Kam Suan Pheng (simplified Chinese: 甘钻萍; traditional Chinese: 甘鑽萍) is a retired Malaysian lecturer, soil scientist, geospatial expert and environmentalist. Hailing from the state of Penang, she played an instrumental role in the creation of the Penang Geographic Information System (PeGIS).

==Education==
In 1975, Kam received her Bachelor of Science degree with first class honours from Universiti Sains Malaysia (USM) where she was recognised as the best all-round student and awarded the Chancellor's Gold Medal for her academic and extra-curricular achievements. She also received the Prof. E. Balasingham Gold Medal for biology and the Datuk Abdul Rahman Yaakub book prize for being the best all-round science student. Kam later pursued a PhD in Agronomy-Soil at Cornell University in Ithaca, New York.

==Career==

===Research and teaching===
While pursuing her degree at USM, Kam served as a teacher at a secondary school at Bukit Mertajam.
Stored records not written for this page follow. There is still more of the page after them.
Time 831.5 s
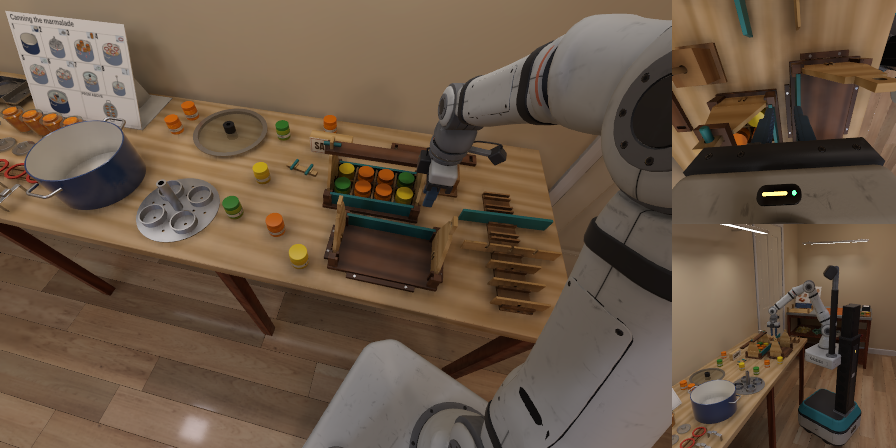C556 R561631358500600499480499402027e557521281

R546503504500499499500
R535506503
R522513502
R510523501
She became a lecturer and an associate professor at USM from 1981 to 1994, and underwent a certificate course on remote sensing at the Asian Institute of Technology near Bangkok in 1984. She was a visiting faculty at the University of Wisconsin–Madison's Environmental Remote Sensing Center in 1986, and at Imperial College London under the Royal Society Fellowship in 1990. At WorldFish, she served as a senior scientist and took part in the creation of an online ecological and socioeconomic database.
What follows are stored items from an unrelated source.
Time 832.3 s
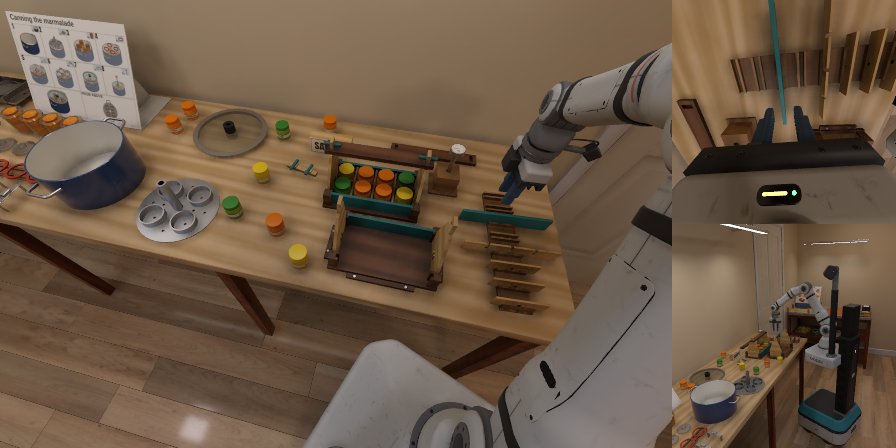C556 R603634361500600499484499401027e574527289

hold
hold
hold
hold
===Geographic information systems===
Between 1992 and 1994, Kam and her peers worked with the Penang state government to establish PeGIS. In 2023, she was granted recognition by the state government for her role in spearheading geospatial technology in Penang. She currently oversees urban planning databases for both the Penang Island and Seberang Perai city governments.

In 1994, she provided geographic information system (GIS) and remote sensing support to rice research at the International Rice Research Institute in Manila. Subsequently, between 1996 and 1997, she assisted in employing multitemporal ERS-2 synthetic-aperture radar (SAR) to map the various rice-cropping systems in the Mekong River Delta.

===Environmental activism===
Kam was involved in environmental activism in her home state of Penang, helping to establish special interest groups such as the Penang Hills Watch. In 2017, she claimed that the development of hillsides led to soil erosion, contributing to the floods that hit the state that year. She also raised concerns about the state government's ability to ensure compliance by developers in hillside construction guidelines, and pointed out that despite the Penang State Structure Plan 2005-2020 being designed to safeguard highland areas and restrict housing project density, the limits had already been exceeded. Two years later, as the Penang Hills Watch coordinator, Kam insisted on a public inspection of the amended Special Area Plan for the Penang Botanic Gardens, citing concerns about the state's transparency in the conservation of the gardens.